As per the published data, it has been found that maximum 3 L of mesenchymal stem cells and adipose-derived stem cells can be produced in the bioreactors (Stephenson and Grayson 2018). In another report, it has been found that more than 50 L of stem cells can be produced in the bioreactor with some modifications. Another advantage of this method is that stem cells don’t lose their stem cell-like characteristics as these cells retained pluripotency and showing the stem phenotypic markers (CD44 and CD90), when compared with cells cultured under traditional conditions. But, this method has some disadvantage as this method requires certain growth factors and animal serum which is clinically not accepted as per the FDA guidelines.

Another strategy for better production of clinical grade stem cells is to produce them in the self-assembled aggregate forms.
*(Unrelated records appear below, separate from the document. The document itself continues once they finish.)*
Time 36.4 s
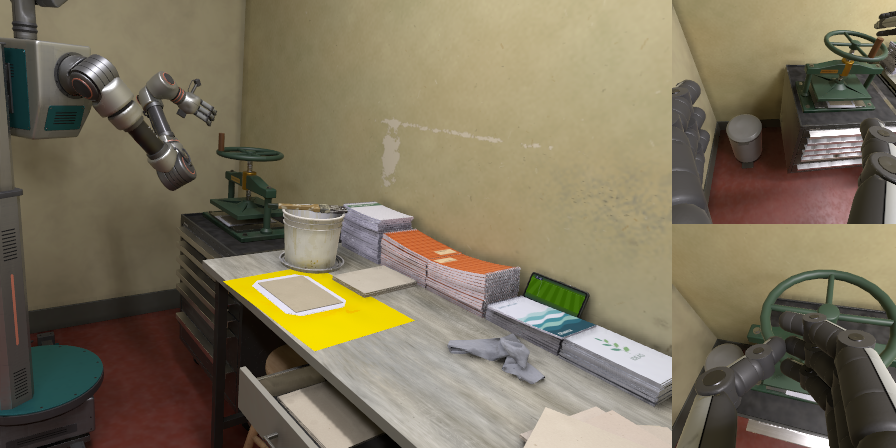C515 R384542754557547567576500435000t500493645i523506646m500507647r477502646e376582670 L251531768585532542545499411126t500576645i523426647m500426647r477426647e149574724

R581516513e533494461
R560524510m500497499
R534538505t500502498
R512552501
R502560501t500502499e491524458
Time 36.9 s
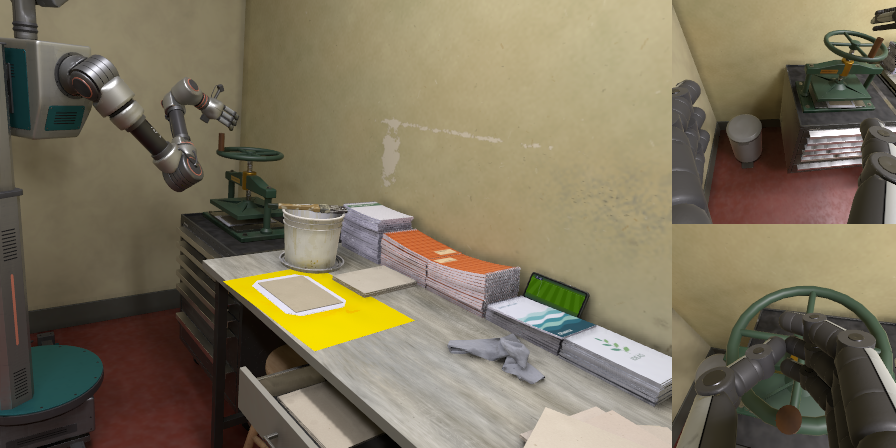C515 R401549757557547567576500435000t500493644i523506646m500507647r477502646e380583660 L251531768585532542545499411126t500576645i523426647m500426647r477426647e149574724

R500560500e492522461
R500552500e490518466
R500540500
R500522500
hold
It has been suggested that cellular aggregates showed better and improved survivability and tissue forming capabilities (Stephenson and Grayson 2018). The impact of bioreactors on the mesenchymal stem cell aggregation and cell size has been examined by using commercially available WAVE Bioreactors™, and this bioreactor provides better stirring capabilities.
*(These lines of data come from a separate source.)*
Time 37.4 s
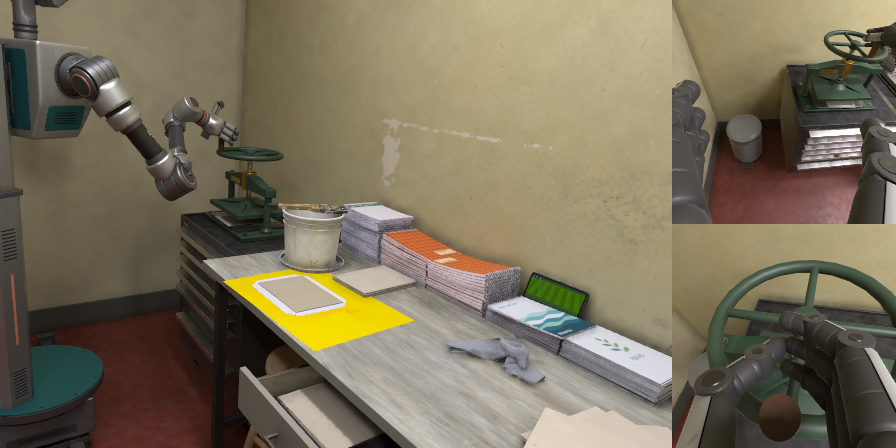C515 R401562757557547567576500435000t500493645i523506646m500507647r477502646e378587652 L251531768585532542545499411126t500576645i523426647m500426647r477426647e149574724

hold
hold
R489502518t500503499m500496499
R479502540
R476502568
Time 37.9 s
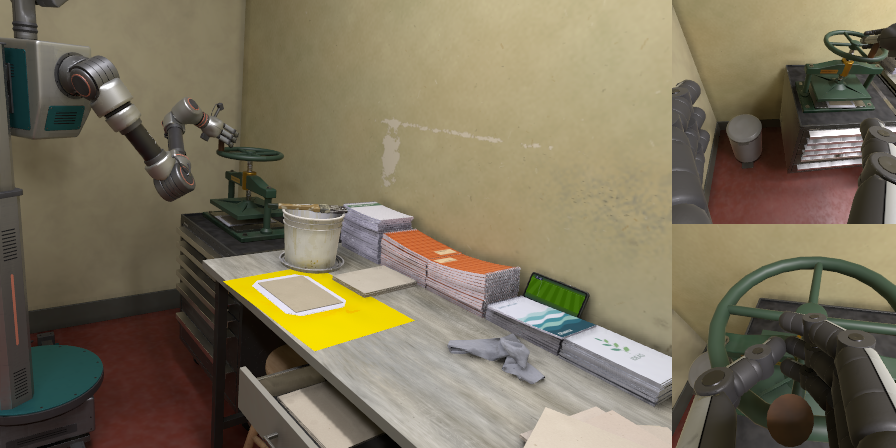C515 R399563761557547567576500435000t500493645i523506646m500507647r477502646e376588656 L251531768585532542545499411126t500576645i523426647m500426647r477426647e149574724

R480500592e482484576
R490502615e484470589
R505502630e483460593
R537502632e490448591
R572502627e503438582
5.6.1 Induced Pluripotent Stem Cell Expansion

Over past few years, different types of bioreactors have been designed and constructed for producing embryonic and induced pluripotent stem cells such as in rotating flasks bioreactors, rotating wall bioreactors, stirred tank bioreactors, and WAVE Bioreactors™ (Wang et al. 2014; Kropp et al. 2017). It has been found that cell method with aggregation approach is considered to be the best method to generate natural pluripotent stem cells with natural characteristics. While producing pluripotent stem cells, care should be taken to avoid differentiation of pluripotent stem cells into different terminally differentiated cells. The differentiation of pluripotent stem cells can be avoided by providing them with specialized media and growth factors with proper monitoring and supervision. The stem cell aggregate size can be maintained to avoid differentiation. It has been found that stem cell aggregate sizes are regulated by chemically using Rho-kinase inhibitors and mechanically by using physical disruption techniques. Furthermore, the dissolved oxygen concentrations and dilution rate in the cell mixture also effect the stem cell (Abecasis et al. 2017).
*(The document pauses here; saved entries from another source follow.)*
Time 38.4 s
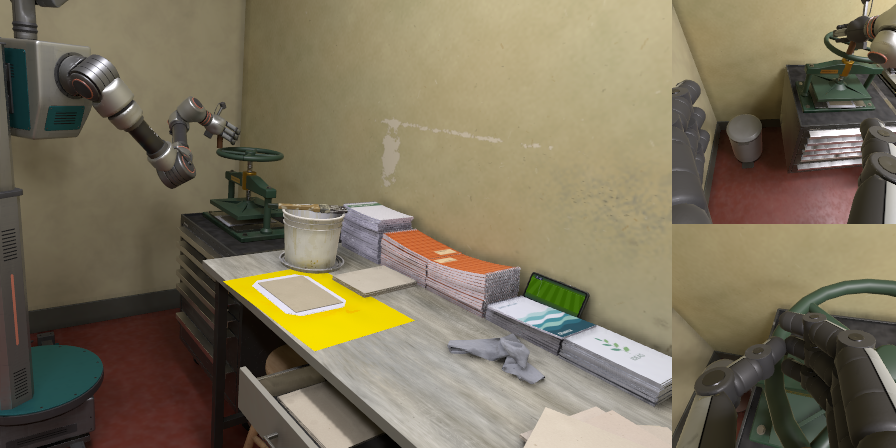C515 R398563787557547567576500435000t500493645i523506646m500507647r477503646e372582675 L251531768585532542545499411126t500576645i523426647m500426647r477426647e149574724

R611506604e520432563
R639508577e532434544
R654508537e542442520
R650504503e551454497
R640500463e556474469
5.7 Future Prospects in the Advances of Bioreactors

One of the limitations in the currently used cell culture is 2-dimensional form of cell production, which is not closely related to natural process of stem cells development. In fact all the body cells and tissues are grown in 3-dimensional form and cells grown in 3-dimensional form are physiologically and functionally better than 2-dimensional form. Hence, recently efforts are made to design bioreactors in such way that stem cells can be grown 3-dimensionally. Three-dimensional bioreactors support the production of different cells with applications. The 3-dimensional approach can be used to produce large number of cells and tissues. One of the challenges of the 2-dimensional approach, is that due to large size, it’s difficult to provide the nutrients and growth factors to all parts of the cells, whereas in case of 3-dimensional approach cells receive nutrients and growth factors and required amount of oxygen as all the sides are exposed to them. Efforts are also being made to design bioreactors to enhance the functionality of the cells by incorporating them with biomimetic physiological stimuli and sensors in the cell construct. These sensors help to monitor the health, growth, and viability of the cells on time-scale. The use of computer and artificial intelligence based approach also helps engineers to design automatic bioreactors with better efficiency and productivity of functional cells and tissues (Stoppel et al. 2016; Luciani et al. 2016; Dikina et al. 2017; Guo et al. 2016; Mellor et al. 2017). The application of computational modeling found to be effective in improving the predictability of the clinical grade cell product (Shakeel et al. 2013; Guyot et al. 2016; Nguyen et al. 2016a, b).